合成積のFourier変換
$ {\cal F}(x*y)(\omega)={\cal F}(x)(\omega){\cal F}(y)(\omega)
証明
$ {\cal F}(x*y)(\omega)=\int_{(t,\tau)\in\R^2}x(\tau)y(t-\tau)e^{-i\omega t}\mathrm d\tau\mathrm dt
$ =\int_{(\tau,t-\tau)\in\R^2}x(\tau)y(t-\tau)e^{-i\omega((t-\tau)+\tau)}\mathrm d\tau\mathrm d(t-\tau)

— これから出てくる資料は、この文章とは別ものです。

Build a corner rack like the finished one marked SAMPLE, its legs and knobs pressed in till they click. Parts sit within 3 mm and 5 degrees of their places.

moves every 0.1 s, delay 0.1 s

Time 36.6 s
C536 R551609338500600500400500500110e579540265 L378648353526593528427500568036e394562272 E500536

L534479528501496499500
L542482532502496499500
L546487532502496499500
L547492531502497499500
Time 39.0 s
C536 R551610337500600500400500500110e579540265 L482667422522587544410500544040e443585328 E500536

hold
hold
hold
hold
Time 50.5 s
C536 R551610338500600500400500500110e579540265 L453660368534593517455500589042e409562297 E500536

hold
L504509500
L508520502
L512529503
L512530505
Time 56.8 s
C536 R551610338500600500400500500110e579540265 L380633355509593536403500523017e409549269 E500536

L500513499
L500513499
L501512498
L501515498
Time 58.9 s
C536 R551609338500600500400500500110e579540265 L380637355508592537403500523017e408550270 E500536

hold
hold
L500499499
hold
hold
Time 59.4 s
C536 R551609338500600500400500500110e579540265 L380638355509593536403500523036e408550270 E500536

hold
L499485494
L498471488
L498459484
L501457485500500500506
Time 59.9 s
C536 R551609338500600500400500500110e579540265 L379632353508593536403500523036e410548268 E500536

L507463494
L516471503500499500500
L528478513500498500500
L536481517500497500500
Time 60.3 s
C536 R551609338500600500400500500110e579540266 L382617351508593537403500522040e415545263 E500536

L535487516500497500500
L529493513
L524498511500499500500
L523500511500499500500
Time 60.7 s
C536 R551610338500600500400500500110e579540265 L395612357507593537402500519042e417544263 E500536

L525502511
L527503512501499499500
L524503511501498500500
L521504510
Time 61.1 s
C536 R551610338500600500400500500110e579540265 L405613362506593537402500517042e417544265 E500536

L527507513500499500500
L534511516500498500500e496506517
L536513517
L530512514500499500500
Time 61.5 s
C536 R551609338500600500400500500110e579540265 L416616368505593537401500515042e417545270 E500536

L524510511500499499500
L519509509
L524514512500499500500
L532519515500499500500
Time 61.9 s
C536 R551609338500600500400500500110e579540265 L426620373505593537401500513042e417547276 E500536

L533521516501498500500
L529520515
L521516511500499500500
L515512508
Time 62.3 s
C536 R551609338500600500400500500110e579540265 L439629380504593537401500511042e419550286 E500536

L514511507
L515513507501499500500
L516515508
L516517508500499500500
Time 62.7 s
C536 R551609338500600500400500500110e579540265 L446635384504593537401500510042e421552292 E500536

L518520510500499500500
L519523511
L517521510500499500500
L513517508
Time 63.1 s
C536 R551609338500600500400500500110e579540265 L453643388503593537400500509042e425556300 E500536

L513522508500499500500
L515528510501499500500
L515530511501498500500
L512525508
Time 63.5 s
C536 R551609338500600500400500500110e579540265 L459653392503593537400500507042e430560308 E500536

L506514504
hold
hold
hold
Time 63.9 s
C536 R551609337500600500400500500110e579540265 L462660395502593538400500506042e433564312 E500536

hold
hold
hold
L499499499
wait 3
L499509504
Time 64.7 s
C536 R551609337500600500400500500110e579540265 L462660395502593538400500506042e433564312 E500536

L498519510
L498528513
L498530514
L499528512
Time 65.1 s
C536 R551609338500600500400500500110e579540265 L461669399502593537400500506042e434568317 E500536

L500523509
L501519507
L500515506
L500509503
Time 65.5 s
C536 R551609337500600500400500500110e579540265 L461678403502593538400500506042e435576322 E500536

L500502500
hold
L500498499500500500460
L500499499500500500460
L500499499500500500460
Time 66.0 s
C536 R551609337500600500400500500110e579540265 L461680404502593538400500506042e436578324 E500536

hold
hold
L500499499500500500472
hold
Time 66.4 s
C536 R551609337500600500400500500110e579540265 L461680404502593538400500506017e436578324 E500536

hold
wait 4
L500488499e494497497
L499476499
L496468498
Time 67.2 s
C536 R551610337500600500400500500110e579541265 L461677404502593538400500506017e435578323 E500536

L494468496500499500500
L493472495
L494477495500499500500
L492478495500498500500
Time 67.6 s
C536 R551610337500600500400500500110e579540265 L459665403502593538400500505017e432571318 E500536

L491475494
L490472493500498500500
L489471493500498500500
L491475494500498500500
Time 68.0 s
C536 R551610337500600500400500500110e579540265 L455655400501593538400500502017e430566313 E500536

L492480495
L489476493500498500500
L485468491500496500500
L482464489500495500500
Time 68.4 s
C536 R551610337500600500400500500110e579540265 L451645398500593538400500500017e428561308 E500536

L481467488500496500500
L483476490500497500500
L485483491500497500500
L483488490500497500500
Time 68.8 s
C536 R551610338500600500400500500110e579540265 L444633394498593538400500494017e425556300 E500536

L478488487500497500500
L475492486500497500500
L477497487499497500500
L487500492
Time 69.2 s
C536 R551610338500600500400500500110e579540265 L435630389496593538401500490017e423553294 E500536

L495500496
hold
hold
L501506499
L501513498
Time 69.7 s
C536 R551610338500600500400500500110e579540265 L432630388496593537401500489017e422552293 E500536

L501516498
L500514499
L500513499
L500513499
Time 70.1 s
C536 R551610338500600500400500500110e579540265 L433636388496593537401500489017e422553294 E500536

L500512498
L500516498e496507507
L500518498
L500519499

$ =\int_{(\tau,t)\in\R^2}x(\tau)y(t)e^{-i\omega(t+\tau)}\mathrm d\tau\mathrm d t
$ t-\tau\to tに置換積分しただけ
$ =\int_{(\tau,t)\in\R^2}x(\tau)e^{-i\omega\tau}y(t)e^{-i\omega t}\mathrm d\tau\mathrm d t
$ = \int_\R x(\tau)e^{-i\omega\tau}\mathrm d\tau\int_\R y(t)e^{-i\omega t}\mathrm dt
$ ={\cal F}(x)(\omega){\cal F}(y)(\omega)